JVM对一些特定的异常类型做了Fast Throw优化,如果检测到在代码里某个位置连续多次抛出同一类型异常的话,C2会决定用Fast Throw方式来抛出异常,而异常Trace即详细的异常栈信息会被清空。这种异常抛出速度非常快,因为不需要在堆里分配内存,也不需要构造完整的异常栈信息。
做个小测试:
public class StackLostTest {
public static void main(String[] args) {
for (int i = 0; i < 200000; i++) {
try {
Integer a = null;
Integer b = a + 1;
} catch (Exception e) {
int length = e.getStackTrace().length;
if (length < 1) {
System.out.println("stack lost! i=" + i);
e.printStackTrace();
break;
}
}
}
}
}
在我本地的运行结果是:
stack lost! i=115715
java.lang.NullPointerException
这个抛NPE的的代码在执行了115715次后被优化了,我们可以设置启动参数-XX:-OmitStackTraceInFastThrow
,这样可以使得异常栈完整展示,但是在
生产环境,这种方式是不好的,可能导致日志风暴
,我们应该找到最开始抛异常的时间点,查看当时的日志,所以说日志持久化
和异常及时响应
才是正解。
更深入些
执行这个优化的代码如下:
// If this throw happens frequently, an uncommon trap might cause
// a performance pothole. If there is a local exception handler,
// and if this particular bytecode appears to be deoptimizing often,
// let us handle the throw inline, with a preconstructed instance.

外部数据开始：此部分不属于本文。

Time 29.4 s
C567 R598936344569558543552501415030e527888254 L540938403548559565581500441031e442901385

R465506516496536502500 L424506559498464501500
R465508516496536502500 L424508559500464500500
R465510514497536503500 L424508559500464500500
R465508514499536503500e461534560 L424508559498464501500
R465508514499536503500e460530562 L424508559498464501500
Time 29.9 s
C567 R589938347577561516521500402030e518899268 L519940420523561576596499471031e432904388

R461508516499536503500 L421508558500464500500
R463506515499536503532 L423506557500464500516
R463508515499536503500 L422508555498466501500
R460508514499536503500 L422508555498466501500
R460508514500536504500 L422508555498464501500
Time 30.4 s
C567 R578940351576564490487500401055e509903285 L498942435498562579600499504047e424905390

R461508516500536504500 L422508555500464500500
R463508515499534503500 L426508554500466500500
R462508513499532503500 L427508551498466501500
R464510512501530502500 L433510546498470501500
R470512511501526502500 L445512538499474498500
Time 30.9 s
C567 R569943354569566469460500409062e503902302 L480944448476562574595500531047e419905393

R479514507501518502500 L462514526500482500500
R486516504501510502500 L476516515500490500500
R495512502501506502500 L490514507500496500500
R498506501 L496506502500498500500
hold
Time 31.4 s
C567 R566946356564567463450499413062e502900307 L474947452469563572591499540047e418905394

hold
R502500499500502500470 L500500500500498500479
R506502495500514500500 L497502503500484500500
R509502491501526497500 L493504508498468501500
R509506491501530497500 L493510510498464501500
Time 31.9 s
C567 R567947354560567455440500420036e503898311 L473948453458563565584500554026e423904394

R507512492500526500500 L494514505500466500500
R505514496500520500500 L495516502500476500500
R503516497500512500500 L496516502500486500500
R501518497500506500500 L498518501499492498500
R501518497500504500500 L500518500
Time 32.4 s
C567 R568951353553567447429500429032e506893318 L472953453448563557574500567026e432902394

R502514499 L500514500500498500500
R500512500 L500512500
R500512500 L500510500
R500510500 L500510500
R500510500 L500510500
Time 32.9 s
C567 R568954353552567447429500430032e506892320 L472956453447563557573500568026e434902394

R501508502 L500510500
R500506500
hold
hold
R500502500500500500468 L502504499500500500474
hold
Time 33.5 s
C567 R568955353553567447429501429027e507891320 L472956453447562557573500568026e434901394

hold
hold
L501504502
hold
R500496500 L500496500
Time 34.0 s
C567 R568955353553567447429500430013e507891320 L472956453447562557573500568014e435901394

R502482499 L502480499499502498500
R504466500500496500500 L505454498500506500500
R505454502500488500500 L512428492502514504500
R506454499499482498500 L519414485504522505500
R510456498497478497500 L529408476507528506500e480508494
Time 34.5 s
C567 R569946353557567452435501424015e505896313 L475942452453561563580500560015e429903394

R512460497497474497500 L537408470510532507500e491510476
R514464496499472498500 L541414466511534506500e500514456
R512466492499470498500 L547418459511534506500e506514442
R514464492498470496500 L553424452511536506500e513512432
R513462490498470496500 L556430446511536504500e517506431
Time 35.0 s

// Note: If the deopt count has blown up, the uncommon trap
// runtime is going to flush this nmethod, not matter what.
if (treat_throw_as_hot
&& (!StackTraceInThrowable || OmitStackTraceInFastThrow)) {
// If the throw is local, we use a pre-existing instance and
// punt on the backtrace. This would lead to a missing backtrace
// (a repeat of 4292742) if the backtrace object is ever asked
// for its backtrace.
// Fixing this remaining case of 4292742 requires some flavor of
// escape analysis. Leave that for the future.
ciInstance* ex_obj = NULL;
switch (reason) {
case Deoptimization::Reason_null_check:
ex_obj = env()->NullPointerException_instance();
break;
case Deoptimization::Reason_div0_check:
ex_obj = env()->ArithmeticException_instance();
break;
case Deoptimization::Reason_range_check:
ex_obj = env()->ArrayIndexOutOfBoundsException_instance();
break;
case Deoptimization::Reason_class_check:
if (java_bc() == Bytecodes::_aastore) {
ex_obj = env()->ArrayStoreException_instance();
} else {
ex_obj = env()->ClassCastException_instance();
}
break;
}
... ...
}
可以看到,触发优化的判断条件是:
treat_throw_as_hot && (!StackTraceInThrowable || OmitStackTraceInFastThrow)
,即:
- 这个代码位置持续抛出异常
- StackTraceInThrowable=false或者OmitStackTraceInFastThrow=true
- 命中了如上几种异常
是否能在运行时临时关闭这个优化,让开发者能快速定位问题,这里有些讨论:
https://bugs.openjdk.java.net/browse/JDK-8046503
其实上面这段测试代码,在本地运行时会有个奇怪的现象,异常栈丢失后再执行一段时间后有出现了完整异常栈了,这里也有人复现过:
https://bugs.openjdk.java.net/browse/JDK-8073432
推测是JIT编译优化和反优化造成的,需要更多研究。